= Center for News, Technology & Innovation =

Independent research center in Washington, D.C., focused on media and technology policy

The Center for News, Technology & Innovation (CNTI) is an independent research center, based in Washington, D.C., that examines issues that shape media and technology policy and convenes conversations among global experts in journalism and the internet. It was founded in 2023.

==Staff and board==
Amy S. Mitchell, former managing director of news and information research at the Pew Research Center, is the center's founder and executive director. Craig Forman, managing general partner at NextNews Ventures and former CEO of the McClatchy Co., is executive chair.

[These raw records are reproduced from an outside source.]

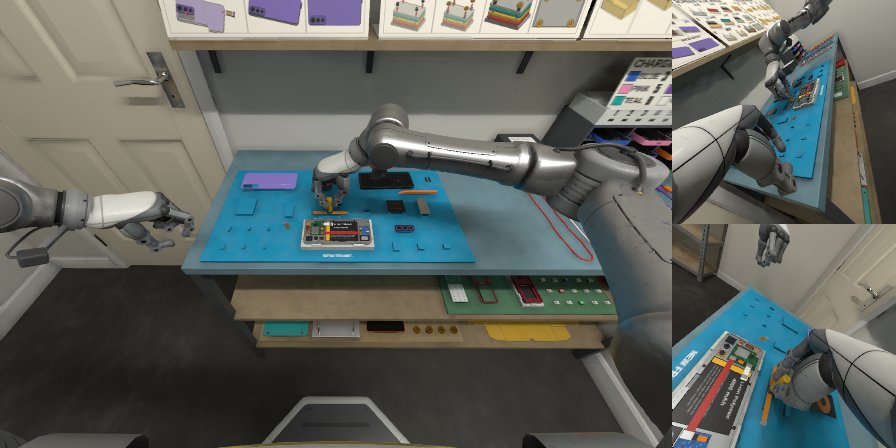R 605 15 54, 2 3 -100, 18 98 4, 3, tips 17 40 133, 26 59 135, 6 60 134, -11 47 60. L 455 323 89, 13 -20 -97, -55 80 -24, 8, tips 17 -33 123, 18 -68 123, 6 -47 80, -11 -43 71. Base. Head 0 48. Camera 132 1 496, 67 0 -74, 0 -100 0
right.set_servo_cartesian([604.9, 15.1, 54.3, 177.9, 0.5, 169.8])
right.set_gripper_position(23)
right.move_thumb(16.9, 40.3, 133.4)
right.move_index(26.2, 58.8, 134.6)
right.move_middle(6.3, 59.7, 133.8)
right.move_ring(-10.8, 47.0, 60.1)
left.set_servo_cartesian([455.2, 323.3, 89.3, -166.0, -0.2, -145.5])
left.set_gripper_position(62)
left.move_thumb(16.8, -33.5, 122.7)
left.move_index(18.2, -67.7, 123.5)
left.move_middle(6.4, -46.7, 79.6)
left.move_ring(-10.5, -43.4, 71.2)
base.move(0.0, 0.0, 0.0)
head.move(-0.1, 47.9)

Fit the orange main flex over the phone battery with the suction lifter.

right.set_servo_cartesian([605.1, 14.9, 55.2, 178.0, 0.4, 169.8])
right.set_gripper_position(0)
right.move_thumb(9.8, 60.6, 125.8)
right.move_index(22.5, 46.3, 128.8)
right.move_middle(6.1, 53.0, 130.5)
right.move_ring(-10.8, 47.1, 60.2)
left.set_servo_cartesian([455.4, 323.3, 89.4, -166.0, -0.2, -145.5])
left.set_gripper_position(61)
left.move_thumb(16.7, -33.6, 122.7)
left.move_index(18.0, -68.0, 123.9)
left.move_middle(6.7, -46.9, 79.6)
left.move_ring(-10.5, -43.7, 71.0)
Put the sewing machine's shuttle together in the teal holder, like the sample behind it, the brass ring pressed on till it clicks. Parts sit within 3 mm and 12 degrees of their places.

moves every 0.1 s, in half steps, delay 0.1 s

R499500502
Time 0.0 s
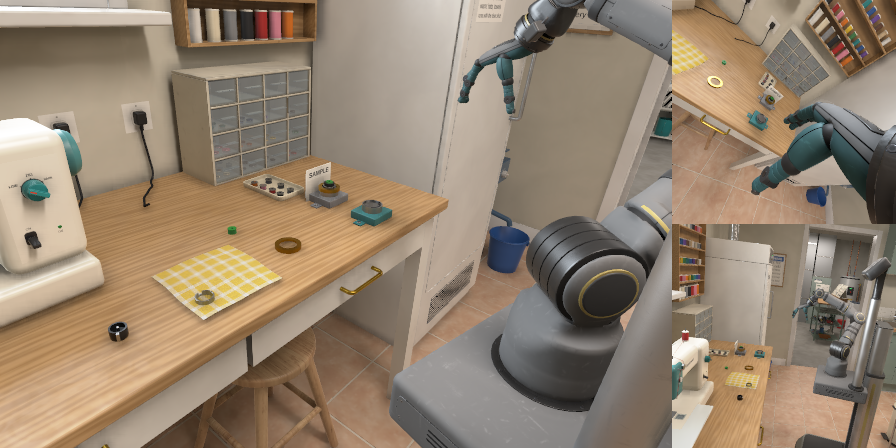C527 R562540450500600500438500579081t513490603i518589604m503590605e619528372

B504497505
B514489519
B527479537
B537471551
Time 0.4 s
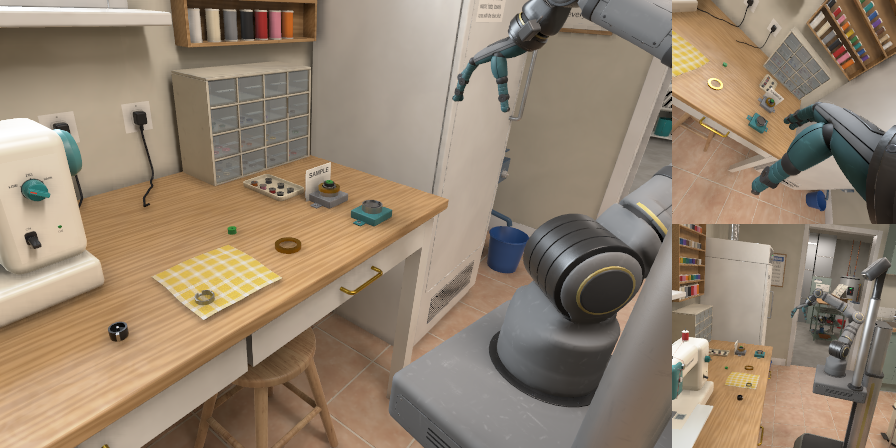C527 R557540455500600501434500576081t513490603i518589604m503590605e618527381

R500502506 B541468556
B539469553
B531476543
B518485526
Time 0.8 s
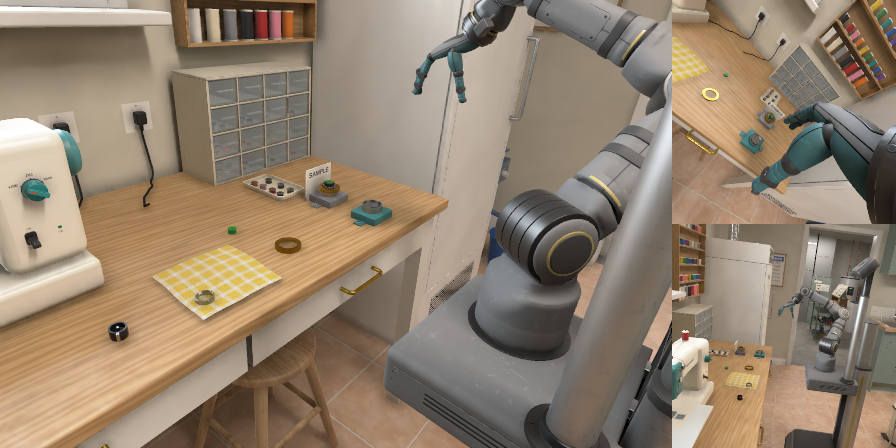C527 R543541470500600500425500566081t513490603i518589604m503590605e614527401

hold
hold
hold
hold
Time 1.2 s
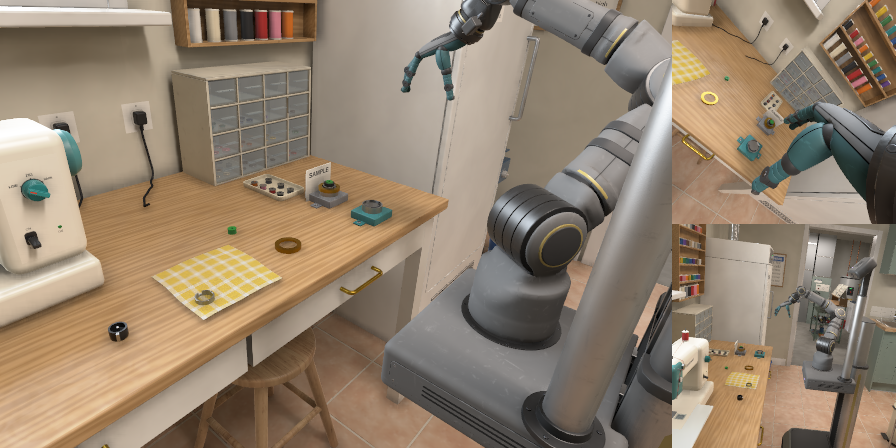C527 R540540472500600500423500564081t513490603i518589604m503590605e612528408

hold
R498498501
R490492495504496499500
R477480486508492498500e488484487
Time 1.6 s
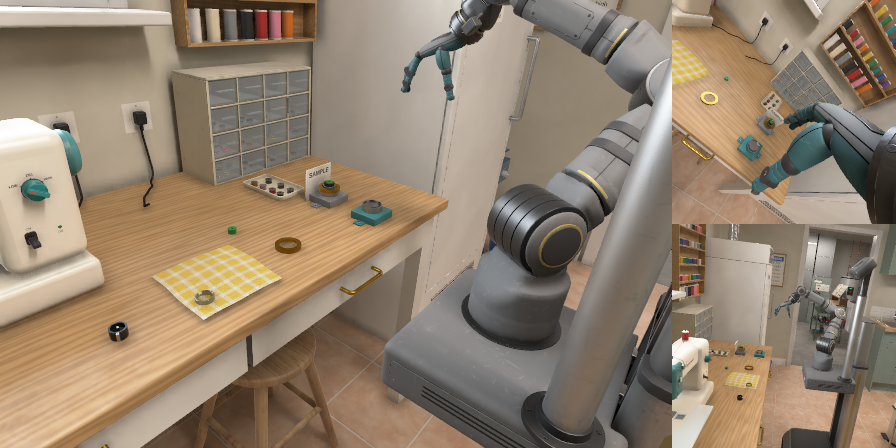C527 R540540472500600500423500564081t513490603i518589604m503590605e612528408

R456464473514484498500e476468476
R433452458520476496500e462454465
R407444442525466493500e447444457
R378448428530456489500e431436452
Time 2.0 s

Executive board members are Marty Baron, former editor of The Washington Post, The Boston Globe and the Miami Herald; Dr. Sangu Delle, CEO of CarePoint (formerly Africa Health Holdings); Richard Gingras, vice president of news at Google; Paula Miraglia, co-founder and former CEO of Nexo Jornal; Maria Ressa, co-founder and CEO of Rappler and a Nobel Peace Prize honoree; and Marietje Schaake, international policy director at Stanford University’s Cyber Policy Center and a former member of the European Parliament. More than two dozen industry and civil society leaders from around the world are members of the center’s advisory committee.

==Research==
“We work on issues at the intersection of journalism and technology to enable a diverse, independent news media to maintain an open internet and foster informed policy discussions,” Mitchell told Editor & Publisher, a news industry publication, in 2025. Among the center's research topics are artificial intelligence in journalism (including deepfakes and algorithmic transparency); information integrity (including disinformation, content moderation and an open internet); journalist safety (including cybersecurity, online abuse and source safety); media sustainability and relevance (including business models, copyright and public policy); and press freedom (in the United States and around the world). As part of its Defining News Initiative, the center has partnered with journalism organizations on five continents on reports that examine the changing role of journalists in an evolving media ecosystem.

In September 2025 CNTI assumed the stewardship of Newsgeist, a "network of news journalists, educators, entrepreneurs, and advocates working together to set a course to the future of news reporting in both digital and analog forms." Founded in 2014 and funded by Google and the John S. and James L. Knight Foundation, it has been described as an annual "un-conference" of invited guests that is deliberately not public-facing so that participants can speak freely.

==Funding==
CNTI is a nonprofit, tax-exempt 501(c)(3) organization. Initial funders included the John S. and James L. Knight Foundation, Google, the MacArthur Foundation, the Lenfest Institute and Craig Newmark Philanthropies.